Sight, sound tracking, control, ease of use, and content are the six elements Sony needs to tackle for VR, Marks said. Or rather, to “achieve presence,” as he put it. Marks mentioned that the headset has a light on it, so that it can be tracked by the camera the same way the controller can.

 

Sony are currently working on getting tools to developers like Crytek, Unity, Silicon Studio, Epic Games, Criware and Wwise, to facilitate the development of VR content.

 

Sony’s Anton Mikhlov was up next. Mikhlov helped design the PlayStation Move controller and talked about designing games using virtual reality. He touched upon points like motion sickness, arm positioning problems and how to achieve good presence in a virtual reality environment. In this regard, Mikhlov listed the following tips:

  • Keep latency low
  • Keep framerate high
  • Calibrate well
  • Render clear images
  • 3D audio will seal the deal

 

He then went on to talk about contact points and haptic feedback, citing driving games as an example. Not just a wheel, but pedals and even the seat are important to help increase presence, Mikhlov said. Meanwhile, in shooting games, having a gun attachment peripheral would help increase presence. The takeaway was to match your controller to what your VR avatar would use in the game.

 

For online multiplayer games, Mikhlov said, VR could be used to convey body language, due to head tracking.
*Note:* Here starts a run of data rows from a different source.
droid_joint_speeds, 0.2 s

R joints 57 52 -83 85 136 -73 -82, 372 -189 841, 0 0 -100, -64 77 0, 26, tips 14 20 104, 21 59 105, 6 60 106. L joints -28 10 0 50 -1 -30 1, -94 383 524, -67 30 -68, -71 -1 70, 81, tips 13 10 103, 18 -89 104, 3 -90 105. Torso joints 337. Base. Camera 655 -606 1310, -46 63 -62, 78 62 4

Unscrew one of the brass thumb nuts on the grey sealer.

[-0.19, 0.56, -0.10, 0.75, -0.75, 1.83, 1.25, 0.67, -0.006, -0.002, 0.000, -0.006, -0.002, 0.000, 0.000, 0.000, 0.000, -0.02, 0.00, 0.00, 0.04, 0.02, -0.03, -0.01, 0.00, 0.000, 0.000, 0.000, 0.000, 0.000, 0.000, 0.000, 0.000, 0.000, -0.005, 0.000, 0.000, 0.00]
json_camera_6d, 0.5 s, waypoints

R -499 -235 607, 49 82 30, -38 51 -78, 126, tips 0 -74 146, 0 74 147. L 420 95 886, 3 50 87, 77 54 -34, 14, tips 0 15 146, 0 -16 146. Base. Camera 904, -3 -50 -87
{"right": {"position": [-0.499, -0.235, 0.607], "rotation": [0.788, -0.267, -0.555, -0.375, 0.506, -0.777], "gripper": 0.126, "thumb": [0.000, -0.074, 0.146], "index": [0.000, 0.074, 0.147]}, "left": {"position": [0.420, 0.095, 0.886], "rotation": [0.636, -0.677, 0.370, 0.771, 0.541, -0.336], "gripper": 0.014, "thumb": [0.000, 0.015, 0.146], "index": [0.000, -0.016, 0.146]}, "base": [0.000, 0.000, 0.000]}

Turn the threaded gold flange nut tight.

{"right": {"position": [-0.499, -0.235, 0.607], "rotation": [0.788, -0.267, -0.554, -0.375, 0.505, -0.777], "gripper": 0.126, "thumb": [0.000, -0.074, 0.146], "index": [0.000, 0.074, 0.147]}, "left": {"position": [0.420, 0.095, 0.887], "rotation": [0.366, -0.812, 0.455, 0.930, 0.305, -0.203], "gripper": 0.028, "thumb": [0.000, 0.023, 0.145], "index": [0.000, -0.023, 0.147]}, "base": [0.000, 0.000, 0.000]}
Beyond games, virtual reality could be used for virtual tourism and other interactive media. However, developers must be careful while developing using VR, Mikhlov cautioned. Presence amplifies emotion, he said, and VR can create a sense of vertigo, claustrophobia or even fear of the dark.

 

Mikhlov then talked about the development kit for the prototype headset. The devkit has a processing unit that streams what’s on the headset onto a screen. He pointed out that people can wear the headset with glasses. It supports 1080p and a 90+ degree field of view with 15 mm eye relief.

 

The headset has true spatial sound and binaural audio, Mikhlov stated. It renders sound the same way visuals are rendered, and the ergonomics are highly adjustable, with support for custom headphones. Most of the weight of the headset is placed on the head to make it more comfortable. Some of the VR demos that will be playable at GDC include an EVE: Valkyrie demo, and a Thief demo developed by Square Enix, with a section of the game in VR.

 

Following Mikhlov’s presentation, a Q&A session was held. Currently, the headset is wired (5 meters) and is not cross-platform with the Oculus Rift, as no APIs have been developed for this. Sony would not discuss whether or not the headset would work with PCs or with mobile devices, but did say that a PlayStation 4 can use one VR helmet.